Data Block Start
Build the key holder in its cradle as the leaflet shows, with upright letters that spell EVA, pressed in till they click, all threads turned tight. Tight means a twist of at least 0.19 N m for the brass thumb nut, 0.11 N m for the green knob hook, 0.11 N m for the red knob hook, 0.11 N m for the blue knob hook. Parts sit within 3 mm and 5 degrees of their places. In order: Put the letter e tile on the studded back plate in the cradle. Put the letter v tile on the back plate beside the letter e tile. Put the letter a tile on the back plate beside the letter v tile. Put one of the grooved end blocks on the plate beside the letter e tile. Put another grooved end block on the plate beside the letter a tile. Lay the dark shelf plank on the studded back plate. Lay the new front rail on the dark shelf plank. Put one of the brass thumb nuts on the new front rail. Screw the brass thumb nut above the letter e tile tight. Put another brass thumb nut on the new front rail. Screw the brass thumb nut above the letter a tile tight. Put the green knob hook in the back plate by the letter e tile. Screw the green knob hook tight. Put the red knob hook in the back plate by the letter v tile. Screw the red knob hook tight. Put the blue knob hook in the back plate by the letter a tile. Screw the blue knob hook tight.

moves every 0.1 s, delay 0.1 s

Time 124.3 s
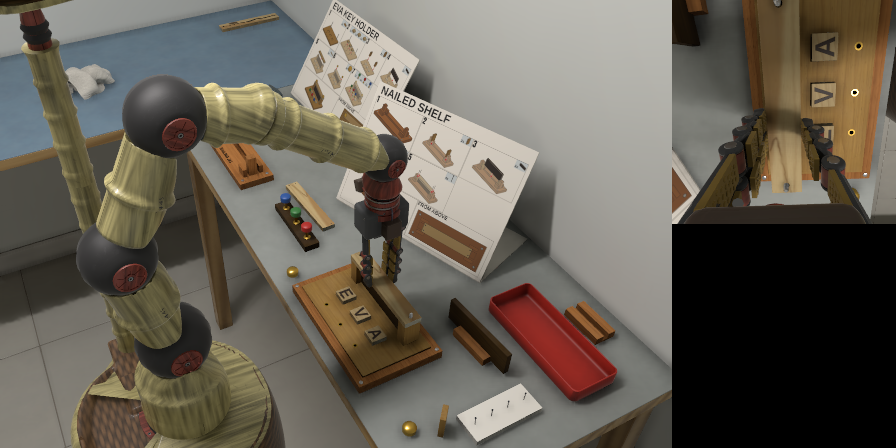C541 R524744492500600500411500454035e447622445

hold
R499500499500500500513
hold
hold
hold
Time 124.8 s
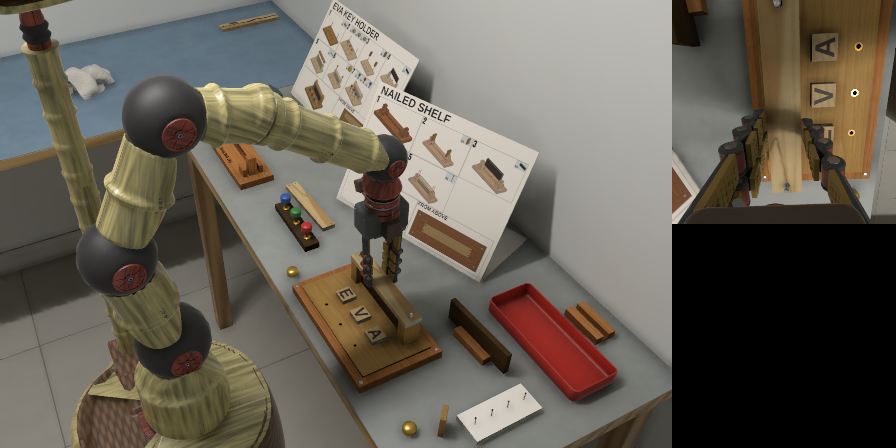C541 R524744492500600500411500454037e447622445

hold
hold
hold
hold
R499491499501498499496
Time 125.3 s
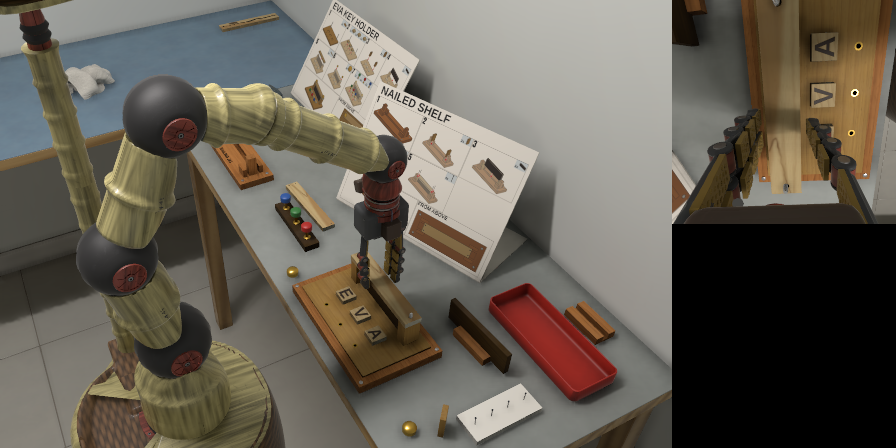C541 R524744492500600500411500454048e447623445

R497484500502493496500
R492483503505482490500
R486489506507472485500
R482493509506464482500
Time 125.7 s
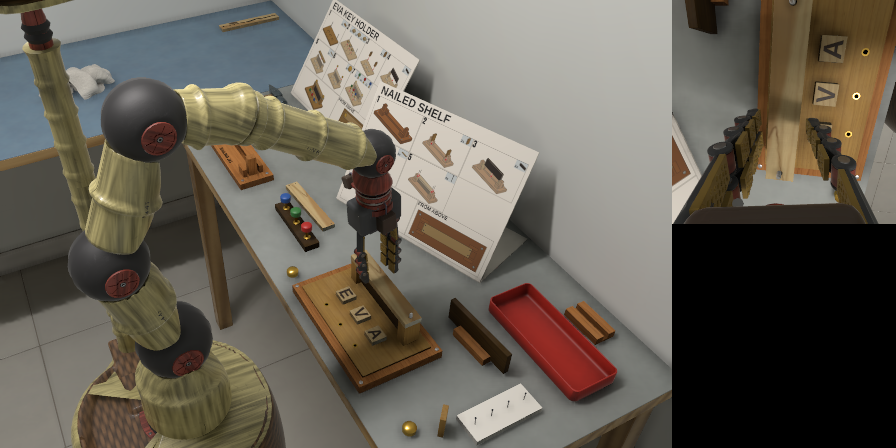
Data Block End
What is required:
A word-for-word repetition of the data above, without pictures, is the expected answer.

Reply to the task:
Build the key holder in its cradle as the leaflet shows, with upright letters that spell EVA, pressed in till they click, all threads turned tight. Tight means a twist of at least 0.19 N m for the brass thumb nut, 0.11 N m for the green knob hook, 0.11 N m for the red knob hook, 0.11 N m for the blue knob hook. Parts sit within 3 mm and 5 degrees of their places. In order: Put the letter e tile on the studded back plate in the cradle. Put the letter v tile on the back plate beside the letter e tile. Put the letter a tile on the back plate beside the letter v tile. Put one of the grooved end blocks on the plate beside the letter e tile. Put another grooved end block on the plate beside the letter a tile. Lay the dark shelf plank on the studded back plate. Lay the new front rail on the dark shelf plank. Put one of the brass thumb nuts on the new front rail. Screw the brass thumb nut above the letter e tile tight. Put another brass thumb nut on the new front rail. Screw the brass thumb nut above the letter a tile tight. Put the green knob hook in the back plate by the letter e tile. Screw the green knob hook tight. Put the red knob hook in the back plate by the letter v tile. Screw the red knob hook tight. Put the blue knob hook in the back plate by the letter a tile. Screw the blue knob hook tight.

moves every 0.1 s, delay 0.1 s

Time 124.3 s
C541 R524744492500600500411500454035e447622445

hold
R499500499500500500513
hold
hold
hold
Time 124.8 s
C541 R524744492500600500411500454037e447622445

hold
hold
hold
hold
R499491499501498499496
Time 125.3 s
C541 R524744492500600500411500454048e447623445

R497484500502493496500
R492483503505482490500
R486489506507472485500
R482493509506464482500
Time 125.7 s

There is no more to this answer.